И вот тут Шатц сорвался. Да, неосмотрительно, но, может, он все-таки удержится и не начнет выкладывать все подряд? А то ведь кончится тем, что они упрячут его в клинику и станут пичкать, чтобы прикончить меня, новыми наркотиками. Я попытался его удержать. Но он уже был так раздражен, что начисто позабыл все наши хитрые правила, наше искусство проскальзывать в тени по просторам истории, утратил знаменитый инстинкт самосохранения, который мы до невероятности развили в себе.
— Как это — какой? — заорал он. — Да все тот же! От этого просто воняет вырожденческим искусством, — диббук, Голем, фантастика пражской школы, они возвращаются!
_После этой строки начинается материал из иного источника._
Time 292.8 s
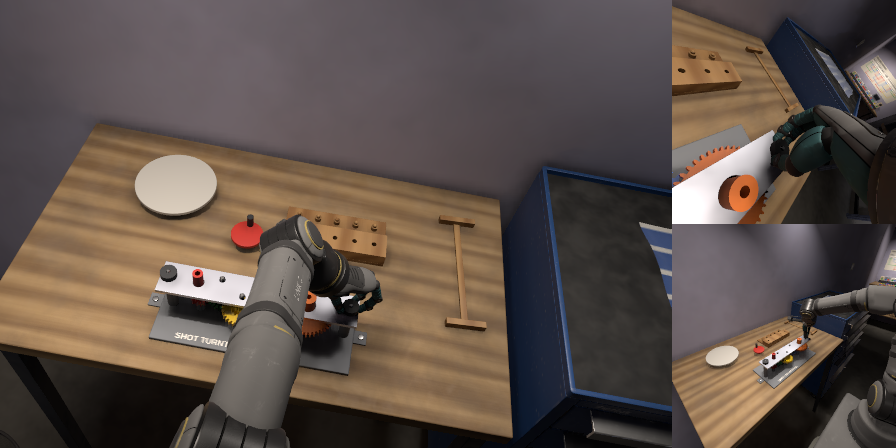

Господа, я вас предупреждаю: мы все оказались в лапах третьеразрядного паяца по имени Чингиз-Хаим, который выступал со своим непристойным номером в еврейских кабаре. А сейчас он отплясывает свою хору на наших головах.
Ну, этого я уже не мог вытерпеть. Пританцовывая, я исполнил перед Шатцхеном ускоренный выход. Он замер с открытым ртом, глядя куда-то в пространство. Он-то прекрасно знает, что это не сон, это кошмар, иначе говоря, реальность. Спиртное придает расследуемому делу дурную, искаженную, ирреальную окраску, но тем не менее о нем кричат газеты всего мира на первых страницах, так что напрасно щипать себя, чтобы проснуться. Это реальность. И она становится все очевидней, бросается в глаза, потому что сорок один труп — вот они, их можно пересчитать, можно представить. Они фигуративны. Вот если бы их было пятьдесят миллионов, то очень скоро о них перестали бы говорить. Потому что это была бы уже чистая абстракция.
А комиссар как раз и производит подсчет:
— Двадцать четыре в лесу и на дорогах плюс семнадцать в парке, получается ровно сорок один…
— Плюс солонка, плюс…
Барон, похоже, признал очевидное.
— Боже мой, — простонал он, — моя жена обманывает меня!
— Ну наконец-то, — бросил комиссар. — Он начинает понимать.
Садовник Иоганн опустился на стул. Он вертит в руках соломенную шляпу. Взор его увлажнен слезами. Взор устремлен вдаль, в бесконечность. Это чистая простая душа. Иоганн знает, что нужно мужчине для счастья. Он видит этот маленький абсолют, единственный, которого можно достичь, бесконечно прекрасный и такой нежный, покрытый мягоньким пушком, чирик-чирик, который поет, призывает, обещает. Нечто надежное, позитивное, чем можно обладать. Вот он. Иоганн хочет, очень хочет. Он указывает пальцем в пространство.